Lionel escuchó el ruido de la puerta de calle y los pasos de Diego acercándose por el pasillo.

_ No tardé tanto al final, ¿viste? El camino estuvo tranquilo y El Doc no es de charlar mucho, ya sabemos.

Se levantó del sofá como pudo para destrabar la puerta y recibió a su padre con una sonrisa forzada, intentando disimular la disnea.

Lio asintió con la cabeza mientras lo miraba ansioso.

_¿Tenía?

_ Sí pichón, todavía le quedan un montón, no te hagas problema.

Buscó una ollita en la alacena y la llenó hasta la mitad con agua del bidón que guardaban debajo de la mesada. La puso sobre la cocina y controló que hubiera suficiente leña ardiendo. Fue hasta su dormitorio y sacó del cajón de la mesita de luz la cajita de acero inoxidable que unos años antes el Doc le había entregado a Sofi en una especie de ceremonia que Diego recordaba nítidamente cada vez que Lio sufría una crisis.

_ Tomá. Tengo dos, que me dejó mi viejo. Ésta es para vos. Cuando el pibe llegue a la adolescencia es probable que ya no te haga falta y yo sé que entonces se la vas a dar a alguien que la necesite. Diego recordaba casi palabra por palabra lo que le había dicho el Doc a Sofi en aquella oportunidad. Y cuando Sofi murió él tomó el legado. Ya encontraría a quién pasársela, pero todavía no era el momento.

Volvió a la cocina, apoyó la cajita rectangular en la mesada y la abrió con cuidado. Su contenido tenía el valor de las cosas que no se pueden reponer. Tomó la jeringa de vidrio y la aguja de acero y las metió suavemente en el agua que comenzaba a hervir.
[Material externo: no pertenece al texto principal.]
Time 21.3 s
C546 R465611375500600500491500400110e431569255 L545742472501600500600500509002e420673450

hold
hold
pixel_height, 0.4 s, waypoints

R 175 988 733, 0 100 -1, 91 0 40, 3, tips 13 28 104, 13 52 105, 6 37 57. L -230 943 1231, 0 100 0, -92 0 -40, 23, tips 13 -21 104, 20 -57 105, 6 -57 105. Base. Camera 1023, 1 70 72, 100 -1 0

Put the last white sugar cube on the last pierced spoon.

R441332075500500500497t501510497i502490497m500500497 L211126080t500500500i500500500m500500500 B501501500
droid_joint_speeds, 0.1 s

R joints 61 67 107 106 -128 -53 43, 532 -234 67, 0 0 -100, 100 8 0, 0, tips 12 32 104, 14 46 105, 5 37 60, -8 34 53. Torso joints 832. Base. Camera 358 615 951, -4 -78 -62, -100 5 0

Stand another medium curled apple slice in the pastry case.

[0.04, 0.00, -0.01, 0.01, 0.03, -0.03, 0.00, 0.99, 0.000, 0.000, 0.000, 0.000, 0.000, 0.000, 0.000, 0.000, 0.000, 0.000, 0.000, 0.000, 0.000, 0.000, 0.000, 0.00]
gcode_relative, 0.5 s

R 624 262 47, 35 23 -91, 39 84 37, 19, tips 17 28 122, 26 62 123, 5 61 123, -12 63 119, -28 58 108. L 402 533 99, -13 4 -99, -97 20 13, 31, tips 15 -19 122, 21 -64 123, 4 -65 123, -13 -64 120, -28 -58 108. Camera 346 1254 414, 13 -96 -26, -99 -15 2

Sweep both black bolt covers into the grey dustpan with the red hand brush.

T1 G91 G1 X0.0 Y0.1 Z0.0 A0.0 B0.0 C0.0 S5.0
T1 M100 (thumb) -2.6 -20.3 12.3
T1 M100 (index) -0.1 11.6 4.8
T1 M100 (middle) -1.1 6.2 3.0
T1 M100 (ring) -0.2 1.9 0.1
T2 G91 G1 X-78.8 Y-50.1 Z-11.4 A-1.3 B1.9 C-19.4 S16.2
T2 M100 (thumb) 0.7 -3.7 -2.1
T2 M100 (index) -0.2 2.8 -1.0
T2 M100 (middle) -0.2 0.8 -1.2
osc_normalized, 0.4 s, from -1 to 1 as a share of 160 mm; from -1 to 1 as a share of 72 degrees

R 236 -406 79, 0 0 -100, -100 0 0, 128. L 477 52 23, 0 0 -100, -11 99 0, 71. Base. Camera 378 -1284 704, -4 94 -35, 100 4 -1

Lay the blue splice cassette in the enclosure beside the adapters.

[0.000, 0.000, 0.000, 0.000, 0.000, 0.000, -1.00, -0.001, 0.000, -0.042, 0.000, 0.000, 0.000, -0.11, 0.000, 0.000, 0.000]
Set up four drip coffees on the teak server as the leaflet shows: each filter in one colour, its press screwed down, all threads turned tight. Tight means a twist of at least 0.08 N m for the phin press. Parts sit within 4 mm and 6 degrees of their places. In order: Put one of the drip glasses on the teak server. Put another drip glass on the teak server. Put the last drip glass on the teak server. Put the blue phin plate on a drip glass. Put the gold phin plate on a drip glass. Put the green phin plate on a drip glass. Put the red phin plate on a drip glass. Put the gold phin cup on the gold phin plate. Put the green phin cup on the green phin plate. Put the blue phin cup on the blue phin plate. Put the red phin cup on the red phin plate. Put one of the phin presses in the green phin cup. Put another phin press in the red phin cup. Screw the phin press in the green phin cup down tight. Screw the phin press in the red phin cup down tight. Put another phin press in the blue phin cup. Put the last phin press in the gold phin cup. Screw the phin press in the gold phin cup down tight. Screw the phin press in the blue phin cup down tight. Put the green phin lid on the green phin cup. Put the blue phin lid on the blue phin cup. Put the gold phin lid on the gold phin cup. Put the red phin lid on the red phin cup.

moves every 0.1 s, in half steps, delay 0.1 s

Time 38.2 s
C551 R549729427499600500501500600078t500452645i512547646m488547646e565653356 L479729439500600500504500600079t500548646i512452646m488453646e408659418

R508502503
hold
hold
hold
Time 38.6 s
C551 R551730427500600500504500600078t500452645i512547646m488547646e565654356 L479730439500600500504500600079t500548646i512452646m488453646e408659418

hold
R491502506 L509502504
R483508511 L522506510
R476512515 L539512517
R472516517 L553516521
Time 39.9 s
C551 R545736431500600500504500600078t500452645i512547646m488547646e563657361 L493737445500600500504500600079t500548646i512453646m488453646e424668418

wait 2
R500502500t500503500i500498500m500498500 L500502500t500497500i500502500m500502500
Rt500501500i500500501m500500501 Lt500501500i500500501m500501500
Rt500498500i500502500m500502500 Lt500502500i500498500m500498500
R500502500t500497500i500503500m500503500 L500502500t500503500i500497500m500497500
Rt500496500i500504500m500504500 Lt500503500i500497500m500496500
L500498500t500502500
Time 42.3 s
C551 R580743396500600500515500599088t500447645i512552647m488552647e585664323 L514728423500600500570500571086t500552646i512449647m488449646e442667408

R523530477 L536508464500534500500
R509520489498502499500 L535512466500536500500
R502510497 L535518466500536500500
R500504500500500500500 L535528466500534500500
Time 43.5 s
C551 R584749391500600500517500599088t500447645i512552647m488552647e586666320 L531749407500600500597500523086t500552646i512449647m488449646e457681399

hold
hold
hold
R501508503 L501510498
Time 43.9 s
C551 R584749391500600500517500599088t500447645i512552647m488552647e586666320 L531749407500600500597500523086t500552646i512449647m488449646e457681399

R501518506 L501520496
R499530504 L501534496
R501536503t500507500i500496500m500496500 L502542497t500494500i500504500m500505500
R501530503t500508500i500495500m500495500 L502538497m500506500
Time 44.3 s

Las jeringas y agujas descartables eran un lejano recuerdo y esa caja era un pequeño tesoro.

Mientras esperaba el tiempo necesario para la esterilización, y con las sibilancias de Lionel como ruido de fondo, Diego se preparó mentalmente para superar la impresión que le causaba introducir la aguja en la vena de Lio. Esa había sido siempre la tarea de Sofi, que lo hacía con destreza, mientras él disimuladamente apartaba la mirada. Ahora no le quedaba otra que sobreponerse a la aprensión para devolverle el aire a su hijo.

Volcó con cuidado el agua hirviendo en otra cacerola procurando que la jeringa y la aguja quedaran dentro de la ollita y las dejó enfriar durante unos minutos.

El agua, más tarde, volvería al bidón. A pesar de que hacía varias años que había logrado instalar una bomba manual en el fondo cerca de la huerta, en su casa no se desperdiciaba ni una gota, nunca. El agua corriente había dejado de salir de las canillas un par de días después de El Apagón, y era imposible saber hasta cuándo aguantaría la napa.

Descabezó la ampolla con la sierrita que también guardaba en la caja de acero y cargó la jeringa.

Se dió vuelta y vio a Lio que lo miraba con los ojos muy abiertos, extendiendo su brazo, sin decir una palabra.